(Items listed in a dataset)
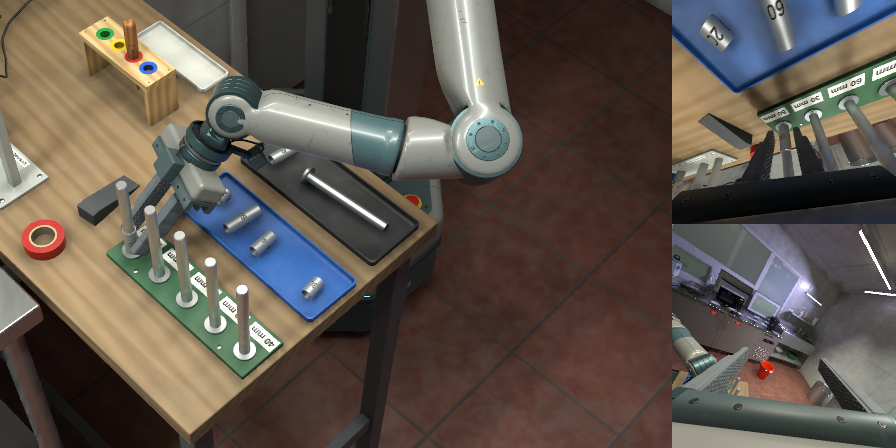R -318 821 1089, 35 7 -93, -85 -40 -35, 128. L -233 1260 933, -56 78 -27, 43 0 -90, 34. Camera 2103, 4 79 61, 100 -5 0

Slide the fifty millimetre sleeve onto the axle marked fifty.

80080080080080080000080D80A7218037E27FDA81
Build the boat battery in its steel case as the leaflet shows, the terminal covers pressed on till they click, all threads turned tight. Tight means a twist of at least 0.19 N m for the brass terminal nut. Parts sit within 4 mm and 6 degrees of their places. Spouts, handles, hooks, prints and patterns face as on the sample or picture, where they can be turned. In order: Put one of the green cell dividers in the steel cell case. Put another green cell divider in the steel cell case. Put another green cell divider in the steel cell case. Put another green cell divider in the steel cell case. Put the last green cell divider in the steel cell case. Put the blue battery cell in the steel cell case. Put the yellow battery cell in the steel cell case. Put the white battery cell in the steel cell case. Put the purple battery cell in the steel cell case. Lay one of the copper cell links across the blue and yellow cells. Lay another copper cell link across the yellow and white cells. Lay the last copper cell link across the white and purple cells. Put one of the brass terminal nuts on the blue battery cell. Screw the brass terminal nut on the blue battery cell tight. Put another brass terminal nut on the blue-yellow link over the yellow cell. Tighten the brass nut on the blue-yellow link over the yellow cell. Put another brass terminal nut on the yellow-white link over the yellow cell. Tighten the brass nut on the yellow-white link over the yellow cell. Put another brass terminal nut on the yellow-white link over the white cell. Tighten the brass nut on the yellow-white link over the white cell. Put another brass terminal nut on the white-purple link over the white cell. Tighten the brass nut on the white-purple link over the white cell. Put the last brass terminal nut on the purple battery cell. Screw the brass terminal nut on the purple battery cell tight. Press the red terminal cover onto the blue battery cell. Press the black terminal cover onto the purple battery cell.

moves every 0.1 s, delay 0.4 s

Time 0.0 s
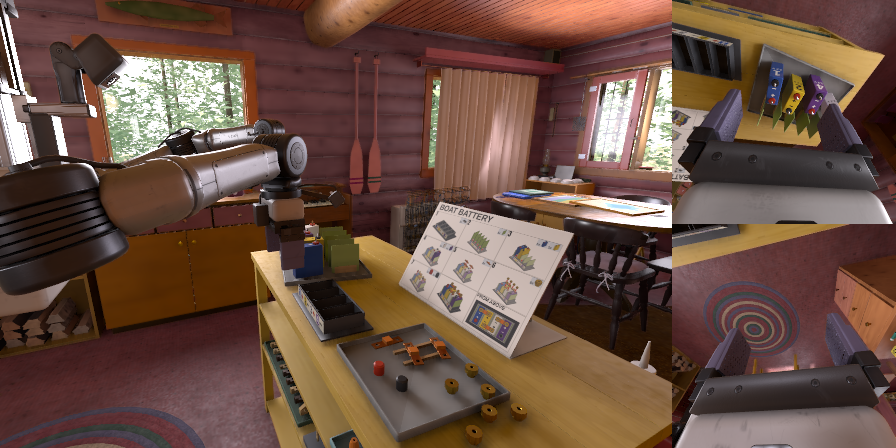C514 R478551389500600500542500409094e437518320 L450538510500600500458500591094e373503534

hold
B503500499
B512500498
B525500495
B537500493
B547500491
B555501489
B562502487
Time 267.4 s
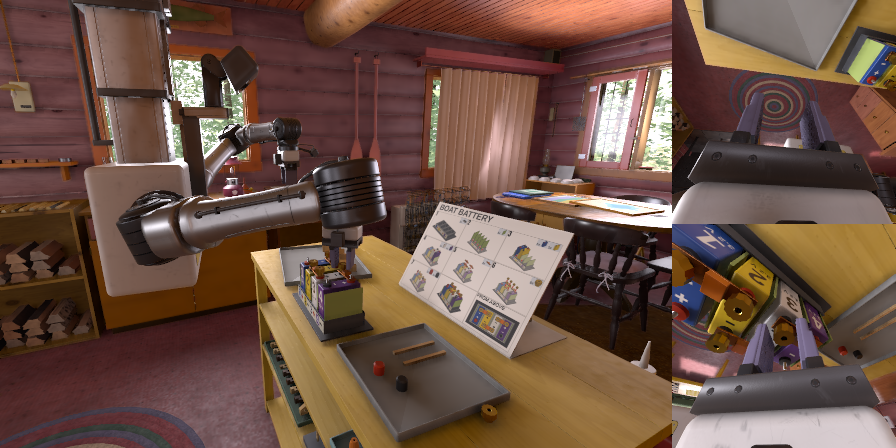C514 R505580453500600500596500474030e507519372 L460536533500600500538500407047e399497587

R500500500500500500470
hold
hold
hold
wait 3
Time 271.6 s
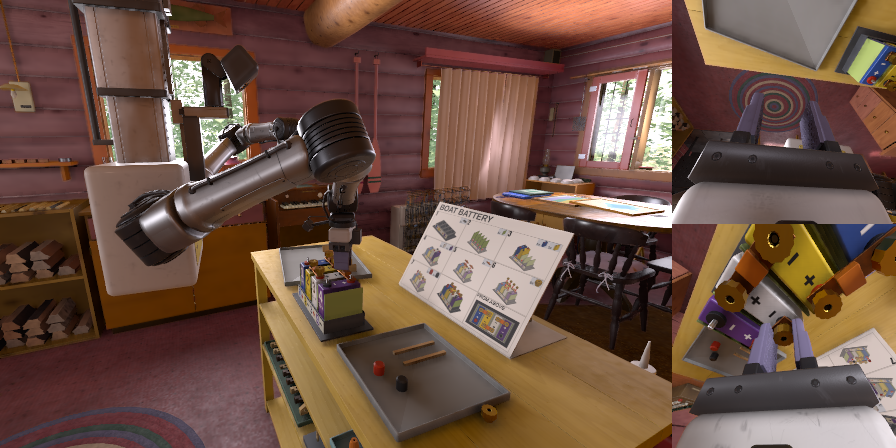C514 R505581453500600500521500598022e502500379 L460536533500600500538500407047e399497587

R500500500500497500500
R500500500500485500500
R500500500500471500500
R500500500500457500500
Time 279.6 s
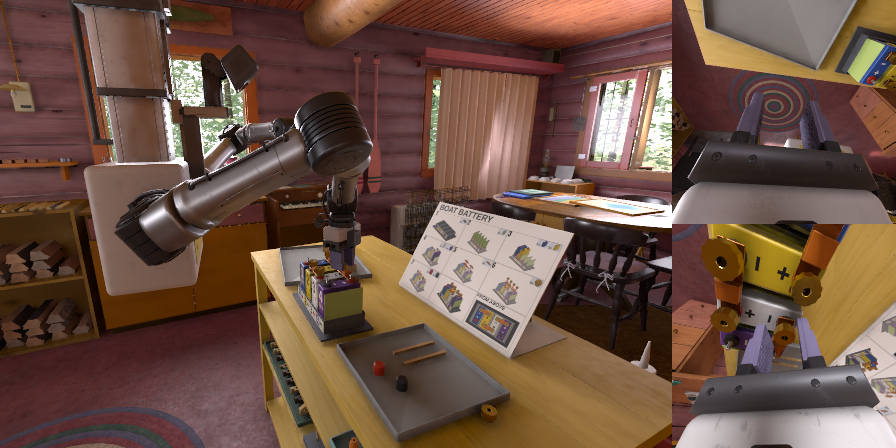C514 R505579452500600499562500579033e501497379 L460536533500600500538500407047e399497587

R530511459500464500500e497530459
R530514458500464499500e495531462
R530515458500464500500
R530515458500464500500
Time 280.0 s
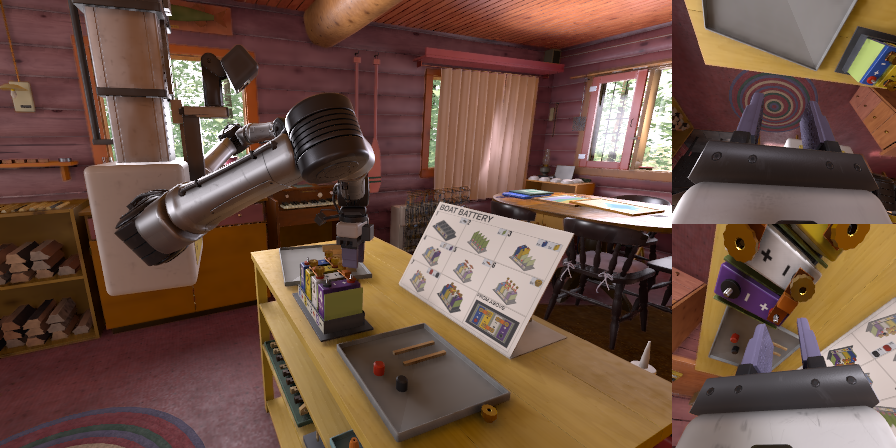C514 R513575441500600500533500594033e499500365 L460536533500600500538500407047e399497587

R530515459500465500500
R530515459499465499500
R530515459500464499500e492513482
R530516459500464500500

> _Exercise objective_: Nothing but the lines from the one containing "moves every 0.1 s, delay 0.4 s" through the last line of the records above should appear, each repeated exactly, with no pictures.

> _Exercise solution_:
moves every 0.1 s, delay 0.4 s

Time 0.0 s
C514 R478551389500600500542500409094e437518320 L450538510500600500458500591094e373503534

hold
B503500499
B512500498
B525500495
B537500493
B547500491
B555501489
B562502487
Time 267.4 s
C514 R505580453500600500596500474030e507519372 L460536533500600500538500407047e399497587

R500500500500500500470
hold
hold
hold
wait 3
Time 271.6 s
C514 R505581453500600500521500598022e502500379 L460536533500600500538500407047e399497587

R500500500500497500500
R500500500500485500500
R500500500500471500500
R500500500500457500500
Time 279.6 s
C514 R505579452500600499562500579033e501497379 L460536533500600500538500407047e399497587

R530511459500464500500e497530459
R530514458500464499500e495531462
R530515458500464500500
R530515458500464500500
Time 280.0 s
C514 R513575441500600500533500594033e499500365 L460536533500600500538500407047e399497587

R530515459500465500500
R530515459499465499500
R530515459500464499500e492513482
R530516459500464500500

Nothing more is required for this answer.